O clube vimaranense foi pioneiro em Portugal, e é ainda o único, a disponibilizar a modalidade. E há um fator “inovador” no projeto: “Não é só um momento de lazer normal, quisemos acrescentar a componente da psicologia, um acompanhamento próximo dos nossos atletas”, destaca Mauro Fernandes. Ao treino físico semanal junta-se uma sessão com um psicólogo para “combater o declínio cognitivo” associado ao envelhecimento.
O objetivo é também o de tentar prevenir ou contrariar situações como isolamento e depressão, o que se enquadra no âmbito do “plano estratégico” do clube, que tem a Agenda 2030 das Nações Unidas entre as referências, particularmente os objetivos de desenvolvimento sustentável focados na promoção da saúde e na redução das desigualdades.

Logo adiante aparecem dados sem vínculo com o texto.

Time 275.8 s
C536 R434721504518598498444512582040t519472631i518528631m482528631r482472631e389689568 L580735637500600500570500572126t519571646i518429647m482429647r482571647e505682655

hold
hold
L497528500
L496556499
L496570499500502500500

“É uma hora que passa a correr”
O número de atletas na equipa sofre oscilações ao longo do tempo: já chegaram a ser 28, neste momento são 17 – a esmagadora maioria mulheres. A média de idades “está próxima dos 75 anos” e o atleta mais velho a participar tinha 84. Até agora, verificam-se “resultados excelentes”, afirma o presidente do Xico Andebol. “É muito engraçado de se ver. Divertem-se muito, riem-se, comportam-se como quando eram crianças. Alguns são acompanhados por psicólogos ou psiquiatras e há efeitos claros de redução de medicação e de consultas”, aponta.

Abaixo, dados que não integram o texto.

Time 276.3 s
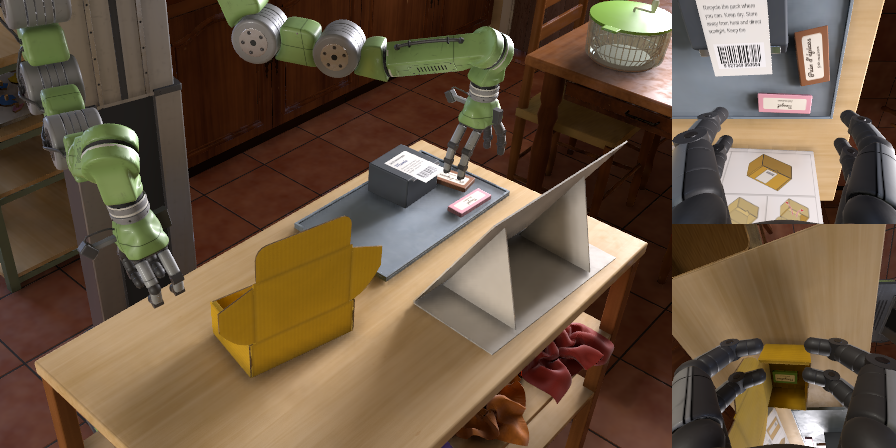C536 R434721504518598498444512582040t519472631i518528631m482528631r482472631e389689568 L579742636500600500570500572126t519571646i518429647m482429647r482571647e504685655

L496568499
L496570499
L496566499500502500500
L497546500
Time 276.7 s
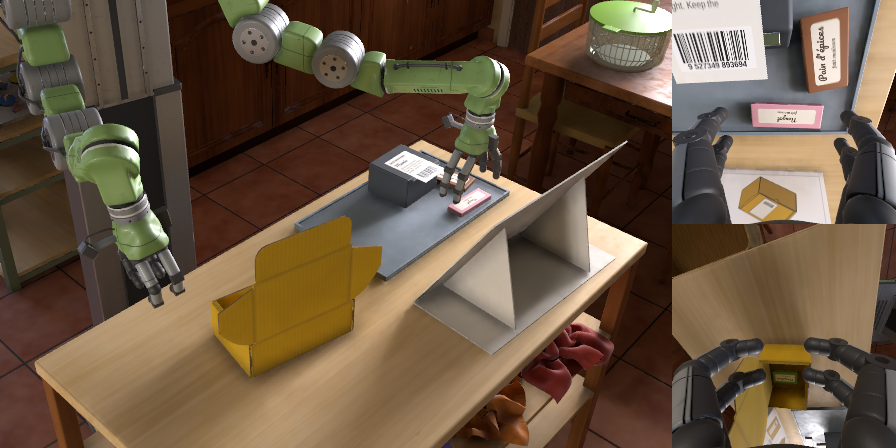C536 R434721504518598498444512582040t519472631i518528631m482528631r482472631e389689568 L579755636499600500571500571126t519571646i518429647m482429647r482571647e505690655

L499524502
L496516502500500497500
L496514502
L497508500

Eduarda sente que cada treino “é uma hora que passa a correr”. “É uma hora em que se esquece os problemas de saúde, os problemas da vida”, resume a septuagenária. E os exercícios fora do campo “ajudam a exercitar a memória”. “Até o trabalho desses exercícios trago para casa na cabeça, trabalho lá e ainda venho trabalhar para casa as ideias do psicólogo.”
No caso de Maria José Fernandes, “o bichinho do andebol voltou ao de cima”: depois de ter jogado quando ainda era estudante, estava “um bocadinho renitente” mas, por sugestão de uma amiga há “meio ano”, deu uma oportunidade e aos 68 anos recuperou a paixão, a que junta ainda ginásio e caminhadas. “Só mesmo se não puder é que não vou a um treino. Caso contrário vou porque é muito bom, em todos os aspetos: o convívio, o exercício”, salienta. “É pena é ser só uma vez por semana.”
Para Eduarda, que integra a equipa desde o início, a mudança ultrapassa as paredes do pavilhão. “Sinto-me mais comunicativa. Mesmo até a minha família diz: ‘Estás diferente, parece que renovaste dez anos’. Não estou tão fechada para a vida. Sinto-me mesmo muito feliz.”
É este “feedback” transmitido pelos participantes e por quem os acompanha sobre os “benefícios muito grandes” que têm sentido que reforça a motivação do clube em não desistir do projeto, apesar da limitação de recursos, nota Mauro Fernandes. Importa agora “dar visibilidade” ao trabalho desenvolvido, nomeadamente através dos dados recolhidos sobre o desempenho físico e psicológico que comprovam a “evolução”, de forma a que o projeto seja reconhecido e possa ser replicado.
Entre os objetivos está também “tentar introduzir a competição”. “Fazer com que outros clubes aqui perto, para que seja mais fácil, adiram a esta ideia”, indica o responsável. Ambas as atletas esperam que tal aconteça. “Gostava de competir com outras equipas, para podermos desenvolver”, diz Eduarda. “Seria bom se competíssemos com outros grupos. Eu que sou bastante competitiva ia adorar”, corrobora Maria José.